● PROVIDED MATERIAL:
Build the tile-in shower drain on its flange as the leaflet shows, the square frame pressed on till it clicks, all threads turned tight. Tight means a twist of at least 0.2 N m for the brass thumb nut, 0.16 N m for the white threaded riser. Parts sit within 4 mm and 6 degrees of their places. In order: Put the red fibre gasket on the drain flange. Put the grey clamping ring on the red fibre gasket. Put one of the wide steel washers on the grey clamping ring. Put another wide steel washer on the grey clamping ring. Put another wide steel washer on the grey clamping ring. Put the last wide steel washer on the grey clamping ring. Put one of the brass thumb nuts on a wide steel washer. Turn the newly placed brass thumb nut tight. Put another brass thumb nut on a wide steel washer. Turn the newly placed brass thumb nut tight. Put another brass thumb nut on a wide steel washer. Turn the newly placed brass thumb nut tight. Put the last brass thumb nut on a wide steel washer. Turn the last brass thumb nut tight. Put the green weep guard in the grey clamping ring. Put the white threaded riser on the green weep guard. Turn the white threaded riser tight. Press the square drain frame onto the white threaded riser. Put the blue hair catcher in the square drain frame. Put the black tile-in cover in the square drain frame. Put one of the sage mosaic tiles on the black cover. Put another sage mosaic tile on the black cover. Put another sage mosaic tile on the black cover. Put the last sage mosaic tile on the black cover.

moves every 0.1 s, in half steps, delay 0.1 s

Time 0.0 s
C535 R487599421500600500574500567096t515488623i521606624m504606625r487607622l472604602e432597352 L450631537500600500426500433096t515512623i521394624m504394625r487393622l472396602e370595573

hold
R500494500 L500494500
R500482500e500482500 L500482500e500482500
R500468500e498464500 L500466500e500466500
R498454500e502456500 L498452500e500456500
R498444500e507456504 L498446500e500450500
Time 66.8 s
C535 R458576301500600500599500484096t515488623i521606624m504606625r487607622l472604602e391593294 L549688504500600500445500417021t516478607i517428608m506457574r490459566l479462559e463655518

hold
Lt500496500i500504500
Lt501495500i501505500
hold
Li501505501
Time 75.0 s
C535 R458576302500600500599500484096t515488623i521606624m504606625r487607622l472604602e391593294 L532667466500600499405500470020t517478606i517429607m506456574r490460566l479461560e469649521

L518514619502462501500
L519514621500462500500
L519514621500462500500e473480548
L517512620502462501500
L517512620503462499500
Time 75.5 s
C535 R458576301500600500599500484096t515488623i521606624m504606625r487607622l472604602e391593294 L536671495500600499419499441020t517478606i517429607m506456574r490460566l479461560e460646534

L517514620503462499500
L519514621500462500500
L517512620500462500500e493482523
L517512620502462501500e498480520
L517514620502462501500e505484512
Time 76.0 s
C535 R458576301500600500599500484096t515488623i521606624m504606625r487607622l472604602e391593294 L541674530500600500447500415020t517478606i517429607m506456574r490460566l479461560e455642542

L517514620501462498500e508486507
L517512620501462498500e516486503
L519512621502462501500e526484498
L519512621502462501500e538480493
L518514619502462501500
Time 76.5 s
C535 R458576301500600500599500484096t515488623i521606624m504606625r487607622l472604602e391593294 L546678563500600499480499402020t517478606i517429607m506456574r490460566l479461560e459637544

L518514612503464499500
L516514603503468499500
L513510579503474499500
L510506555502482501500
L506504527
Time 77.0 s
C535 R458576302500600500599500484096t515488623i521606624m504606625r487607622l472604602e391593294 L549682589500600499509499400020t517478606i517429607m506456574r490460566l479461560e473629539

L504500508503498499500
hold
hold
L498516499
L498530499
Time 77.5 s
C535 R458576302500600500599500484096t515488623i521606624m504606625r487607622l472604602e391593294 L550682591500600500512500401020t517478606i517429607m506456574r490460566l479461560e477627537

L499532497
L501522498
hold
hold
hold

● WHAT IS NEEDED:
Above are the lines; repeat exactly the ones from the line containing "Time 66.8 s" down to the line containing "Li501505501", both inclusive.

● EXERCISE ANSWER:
Time 66.8 s
C535 R458576301500600500599500484096t515488623i521606624m504606625r487607622l472604602e391593294 L549688504500600500445500417021t516478607i517428608m506457574r490459566l479462559e463655518

hold
Lt500496500i500504500
Lt501495500i501505500
hold
Li501505501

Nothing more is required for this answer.